A small group of young people stood on the south bank of the Chicago River early Sunday morning, a couple of these six people red-faced from a previous day in the sun and sounds a few blocks south at Lollapalooza.
Four of these people were, they said proudly, from Duke University in North Carolina, and the other two came here from Denver. They were drinking coffee and eating donuts.
Walking by, I said hello, and soon enough we were talking about the river.
“You are so lucky to have something like this,” one of them said, and the others nodded in agreement and so did I.
We are, aren’t we, even if we don’t always appreciate it?
As the kids headed back to the music, I watched a couple of tourist boats start to fill with, well, tourists, and I started thinking about this river, cut by ancient waters and first discovered by the people native to this place and I realized, not for the first time, that without the river (and the lake) we would be Nebraska.
Still, the river was not always respected. It was used, to be frank, as a toilet. It was a poor people’s neighborhood, starting in the 1840s when the poorest huddled along its banks, as the wealthy preferred to live elsewhere. You might think lakefront but you’d be wrong. For a time, few homes were built near the lake, since it was believed that the often chilly lake air was bad for their health.
And it got worse, much worse. After the opening of the Union Stock Yards in the 1860s, a portion of the river became known as Bubbly Creek because it was filled with animal carcasses and waste that would bubble to the surface.
During the Great Depression, people moved into houseboats on the river, thereby avoiding having to pay rent or property taxes.
Things began to improve, sort of, when Marina City opened in 1964 but dead bodies and even a few cars made their way into the river.
In April 1992, as if the river screamed “enough is enough,” it sprung a leak and poured 250 million gallons of water into the Loop, flooding basements, closing buildings, eventually causing $2 billion in damages.
Some days later, a fellow named Steve Coppola of Oak Park wrote a letter to Tribune columnist Mike Royko: “The next time the Chicago River leaks, plug up the hole with aldermen.”
Royko responded, “Too light. They’d float away.

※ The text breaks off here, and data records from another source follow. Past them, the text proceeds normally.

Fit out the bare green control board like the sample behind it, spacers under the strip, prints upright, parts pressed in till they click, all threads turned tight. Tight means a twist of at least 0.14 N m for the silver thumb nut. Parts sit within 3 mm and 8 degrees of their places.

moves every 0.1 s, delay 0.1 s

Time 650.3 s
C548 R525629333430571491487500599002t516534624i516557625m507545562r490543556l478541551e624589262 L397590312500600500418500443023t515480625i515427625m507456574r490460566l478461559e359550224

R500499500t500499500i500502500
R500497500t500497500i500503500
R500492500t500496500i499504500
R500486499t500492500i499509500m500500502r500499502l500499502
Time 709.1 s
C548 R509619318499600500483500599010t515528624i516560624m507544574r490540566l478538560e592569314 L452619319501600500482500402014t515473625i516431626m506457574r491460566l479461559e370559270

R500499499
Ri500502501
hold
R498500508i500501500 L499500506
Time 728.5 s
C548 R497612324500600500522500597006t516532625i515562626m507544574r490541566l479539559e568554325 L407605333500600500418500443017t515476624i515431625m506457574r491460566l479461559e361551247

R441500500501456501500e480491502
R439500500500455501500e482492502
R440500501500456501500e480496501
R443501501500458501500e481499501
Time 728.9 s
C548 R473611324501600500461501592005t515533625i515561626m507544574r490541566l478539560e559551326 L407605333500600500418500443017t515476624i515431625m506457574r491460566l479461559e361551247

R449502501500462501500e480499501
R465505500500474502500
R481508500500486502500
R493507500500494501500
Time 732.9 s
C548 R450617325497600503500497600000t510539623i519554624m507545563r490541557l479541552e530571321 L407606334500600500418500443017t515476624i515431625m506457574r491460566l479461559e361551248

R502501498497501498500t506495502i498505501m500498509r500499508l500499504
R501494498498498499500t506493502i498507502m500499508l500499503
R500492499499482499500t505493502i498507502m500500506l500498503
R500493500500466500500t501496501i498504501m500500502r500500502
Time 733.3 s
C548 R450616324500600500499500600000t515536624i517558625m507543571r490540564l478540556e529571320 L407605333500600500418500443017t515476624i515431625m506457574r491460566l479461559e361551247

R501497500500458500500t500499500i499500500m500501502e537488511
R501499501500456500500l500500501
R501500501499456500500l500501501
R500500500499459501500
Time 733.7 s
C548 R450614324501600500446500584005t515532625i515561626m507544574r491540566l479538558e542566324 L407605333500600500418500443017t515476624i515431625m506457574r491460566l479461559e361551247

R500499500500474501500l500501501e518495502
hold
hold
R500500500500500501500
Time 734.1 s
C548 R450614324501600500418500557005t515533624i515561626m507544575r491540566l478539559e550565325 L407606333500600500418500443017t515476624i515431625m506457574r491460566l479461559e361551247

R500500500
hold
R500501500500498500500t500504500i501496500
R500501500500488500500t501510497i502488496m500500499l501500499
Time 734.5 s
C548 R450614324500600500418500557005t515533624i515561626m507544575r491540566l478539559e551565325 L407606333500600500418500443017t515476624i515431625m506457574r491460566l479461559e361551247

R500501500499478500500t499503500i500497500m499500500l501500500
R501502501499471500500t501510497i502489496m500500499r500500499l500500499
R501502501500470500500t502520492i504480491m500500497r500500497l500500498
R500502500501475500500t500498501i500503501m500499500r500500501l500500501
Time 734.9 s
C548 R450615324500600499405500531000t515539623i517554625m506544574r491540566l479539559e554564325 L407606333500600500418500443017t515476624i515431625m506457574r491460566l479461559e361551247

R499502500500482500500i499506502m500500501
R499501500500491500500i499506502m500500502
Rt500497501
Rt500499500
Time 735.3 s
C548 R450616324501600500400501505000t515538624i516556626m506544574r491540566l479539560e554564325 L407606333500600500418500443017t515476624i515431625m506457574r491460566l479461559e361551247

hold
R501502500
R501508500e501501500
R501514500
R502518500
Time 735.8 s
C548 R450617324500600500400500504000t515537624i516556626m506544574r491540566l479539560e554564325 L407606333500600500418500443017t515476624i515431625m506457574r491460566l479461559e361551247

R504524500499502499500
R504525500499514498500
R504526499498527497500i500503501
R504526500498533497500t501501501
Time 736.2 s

But we could try tossing their wallets and pinky rings.”
We paid attention then and always do when it turns green for a certain holiday but you could do yourself a favor and read “The Chicago River: A Natural and Unnatural History” by Libby Hill. First published by Lake Claremont Press in 2000 and updated and expanded for a new 2016 edition, it is a great book.
In it, Hill writes about how she first found the river. She is from the suburbs of Baltimore and soon after graduating from college she and her new husband, Win, moved to Evanston where they raised two daughters.
“When we moved to Chicago in 1957, my husband, who had lived here earlier, introduced me to Lake Michigan in the hope that I would share his pleasure at living near this inland sea. But the lake seemed flat and featureless to me, except on those days when an east wind kicked up dramatic waves. … I craved the excitement and the vitality of a river, of water running in a groove in the earth, an ever-changing drama of ripples and calm. … When I found the Chicago River, I felt at home.”
You may have heard about some big plans for the river. “A Long Swim,” an open-water swimming event, was to take place between State Street and Wolf Point. Planned for Sept. 22, it was intended to raise money for ALS research and other causes. But the city’s Department of Transportation denied the permit, which the organizers are now appealing.
More than 1,000 people applied to participate, with some 500 accepted. So, we shall see.
One of the other financial beneficiaries of this event was funding swimming lessons for children. That’s nice.
Many years ago, I was told a story by Tom Kastle, a sailor, musical performer and historian, with a focus on and love for waters. “I was doing a residency with the Friends of the Chicago River and found that over half the audience of about 400 students at a school near the North Branch of the Chicago River did not know where the river was,” he said.
That story has stayed with me. There are many reasons why, poverty or violence among the most likely, and not seeing the river might be the least of the troubles kids in some neighborhoods have to confront.
Sitting on the banks of the river Sunday as morning came to noon, I remembered the lines that ended a book written by Norman Maclean, the great Chicago writer: “Eventually, all things merge into one, and a river runs through it. The river was cut by the world’s great flood and runs over rocks from the basement of time. On some of the rocks are timeless raindrops. Under the rocks are the words, and some of the words are theirs.”